Moreover, the changes in state law would not be applied retroactively, Unger says – somebody in prison for writing a bad check wouldn’t be released because the crime became a misdemeanor.

The aim of the prison plan, Unger adds, is to keep people out of prison to begin with, by placing technical parole violators on GPS supervision instead of behind bars. Bill Ziering, who represents Monterey Peninsula-based Coalition of Churches for Reentry and Restoration, backs this idea.

Ziering’s group supports the now-dead proposal to build 12 reentry facilities across the state.
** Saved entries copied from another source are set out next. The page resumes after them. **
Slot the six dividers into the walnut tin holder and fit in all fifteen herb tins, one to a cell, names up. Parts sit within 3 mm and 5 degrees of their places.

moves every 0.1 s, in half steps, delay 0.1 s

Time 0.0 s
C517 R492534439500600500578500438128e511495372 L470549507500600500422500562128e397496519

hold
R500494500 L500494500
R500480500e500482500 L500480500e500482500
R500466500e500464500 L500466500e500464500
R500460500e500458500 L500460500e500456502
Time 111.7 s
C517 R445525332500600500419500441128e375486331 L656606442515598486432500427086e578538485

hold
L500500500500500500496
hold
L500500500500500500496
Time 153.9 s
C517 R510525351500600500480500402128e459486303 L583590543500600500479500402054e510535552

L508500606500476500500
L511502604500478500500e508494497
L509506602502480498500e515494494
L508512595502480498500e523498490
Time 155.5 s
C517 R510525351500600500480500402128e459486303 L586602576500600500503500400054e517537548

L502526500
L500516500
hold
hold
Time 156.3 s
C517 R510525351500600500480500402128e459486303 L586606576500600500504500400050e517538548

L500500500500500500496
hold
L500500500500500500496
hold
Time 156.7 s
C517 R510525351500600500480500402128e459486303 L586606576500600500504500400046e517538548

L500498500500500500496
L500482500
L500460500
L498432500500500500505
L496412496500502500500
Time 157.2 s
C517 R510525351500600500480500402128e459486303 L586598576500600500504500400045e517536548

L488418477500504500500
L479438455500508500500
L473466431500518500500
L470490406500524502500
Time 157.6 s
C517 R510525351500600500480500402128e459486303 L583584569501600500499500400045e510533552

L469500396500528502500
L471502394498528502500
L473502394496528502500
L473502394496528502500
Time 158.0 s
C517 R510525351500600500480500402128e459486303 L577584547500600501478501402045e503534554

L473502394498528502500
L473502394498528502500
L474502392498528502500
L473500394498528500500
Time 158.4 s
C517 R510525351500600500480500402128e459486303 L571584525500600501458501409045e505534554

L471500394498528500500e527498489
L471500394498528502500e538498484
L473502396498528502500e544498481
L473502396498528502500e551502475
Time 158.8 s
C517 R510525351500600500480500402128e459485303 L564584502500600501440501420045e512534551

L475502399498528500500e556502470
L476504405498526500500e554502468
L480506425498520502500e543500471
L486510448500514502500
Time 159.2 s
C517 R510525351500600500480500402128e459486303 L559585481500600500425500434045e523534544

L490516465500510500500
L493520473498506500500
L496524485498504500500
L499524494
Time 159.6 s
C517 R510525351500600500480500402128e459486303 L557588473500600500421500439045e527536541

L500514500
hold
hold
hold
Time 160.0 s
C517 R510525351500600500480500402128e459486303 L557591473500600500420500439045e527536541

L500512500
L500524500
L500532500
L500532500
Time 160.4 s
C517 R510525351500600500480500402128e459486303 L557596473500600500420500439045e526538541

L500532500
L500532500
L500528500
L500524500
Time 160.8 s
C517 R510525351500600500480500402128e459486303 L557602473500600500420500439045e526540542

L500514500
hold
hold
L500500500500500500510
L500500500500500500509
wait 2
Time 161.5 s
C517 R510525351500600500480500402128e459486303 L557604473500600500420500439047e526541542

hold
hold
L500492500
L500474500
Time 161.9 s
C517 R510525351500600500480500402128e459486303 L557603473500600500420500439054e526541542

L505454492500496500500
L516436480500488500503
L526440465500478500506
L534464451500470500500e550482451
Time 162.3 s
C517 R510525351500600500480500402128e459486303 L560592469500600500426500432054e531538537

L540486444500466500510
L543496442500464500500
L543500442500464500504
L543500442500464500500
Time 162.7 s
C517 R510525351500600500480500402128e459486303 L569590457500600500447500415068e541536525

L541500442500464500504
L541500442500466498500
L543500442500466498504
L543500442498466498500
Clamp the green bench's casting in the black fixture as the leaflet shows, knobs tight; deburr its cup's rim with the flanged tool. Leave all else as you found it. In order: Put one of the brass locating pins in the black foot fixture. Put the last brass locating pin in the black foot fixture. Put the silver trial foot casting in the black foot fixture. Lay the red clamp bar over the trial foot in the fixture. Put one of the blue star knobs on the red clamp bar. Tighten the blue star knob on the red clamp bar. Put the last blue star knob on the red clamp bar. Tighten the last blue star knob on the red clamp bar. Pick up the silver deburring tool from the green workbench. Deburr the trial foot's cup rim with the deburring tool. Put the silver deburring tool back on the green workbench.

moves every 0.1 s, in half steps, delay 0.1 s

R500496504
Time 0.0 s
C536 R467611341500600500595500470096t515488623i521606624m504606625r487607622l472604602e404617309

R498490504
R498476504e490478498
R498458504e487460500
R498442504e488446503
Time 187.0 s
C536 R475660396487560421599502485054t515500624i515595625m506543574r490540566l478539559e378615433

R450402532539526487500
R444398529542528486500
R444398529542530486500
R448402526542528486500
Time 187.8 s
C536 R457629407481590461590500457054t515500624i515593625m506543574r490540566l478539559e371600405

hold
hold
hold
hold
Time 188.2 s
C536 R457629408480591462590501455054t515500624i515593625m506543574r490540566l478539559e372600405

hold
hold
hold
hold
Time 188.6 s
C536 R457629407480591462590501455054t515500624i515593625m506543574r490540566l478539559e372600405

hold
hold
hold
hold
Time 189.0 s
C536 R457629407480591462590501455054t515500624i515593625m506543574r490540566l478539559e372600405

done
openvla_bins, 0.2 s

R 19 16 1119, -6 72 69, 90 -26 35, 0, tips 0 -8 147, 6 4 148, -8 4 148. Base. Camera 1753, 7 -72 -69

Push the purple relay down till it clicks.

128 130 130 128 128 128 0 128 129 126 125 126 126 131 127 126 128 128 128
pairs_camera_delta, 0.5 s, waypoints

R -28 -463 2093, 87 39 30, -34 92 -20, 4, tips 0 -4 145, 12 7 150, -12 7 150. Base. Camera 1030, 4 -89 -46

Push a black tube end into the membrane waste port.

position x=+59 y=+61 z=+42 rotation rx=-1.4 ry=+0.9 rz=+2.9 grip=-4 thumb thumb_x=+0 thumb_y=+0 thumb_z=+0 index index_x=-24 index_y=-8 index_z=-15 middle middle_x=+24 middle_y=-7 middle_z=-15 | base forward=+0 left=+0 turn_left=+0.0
He says the state should put more resources into job training, family counseling and housing for parolees so they can integrate into society instead of returning to crime. “When they get out, we have to look in advance so we can prepare for their homecoming,” Ziering says.

But the prison proposal doesn’t strive to reduce recidivism; it calls for cutting $250 million from rehabilitation programs.

Back at Salinas Valley State, Moore says prison officials are waiting to see what happens in Sacramento. “Until it’s in law, we don’t know how it’s going to affect us,” he says.